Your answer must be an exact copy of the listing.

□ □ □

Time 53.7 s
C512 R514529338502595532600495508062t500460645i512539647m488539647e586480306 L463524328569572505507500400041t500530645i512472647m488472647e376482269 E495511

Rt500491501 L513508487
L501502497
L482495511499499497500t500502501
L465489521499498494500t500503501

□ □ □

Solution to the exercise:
Time 53.7 s
C512 R514529338502595532600495508062t500460645i512539647m488539647e586480306 L463524328569572505507500400041t500530645i512472647m488472647e376482269 E495511

Rt500491501 L513508487
L501502497
L482495511499499497500t500502501
L465489521499498494500t500503501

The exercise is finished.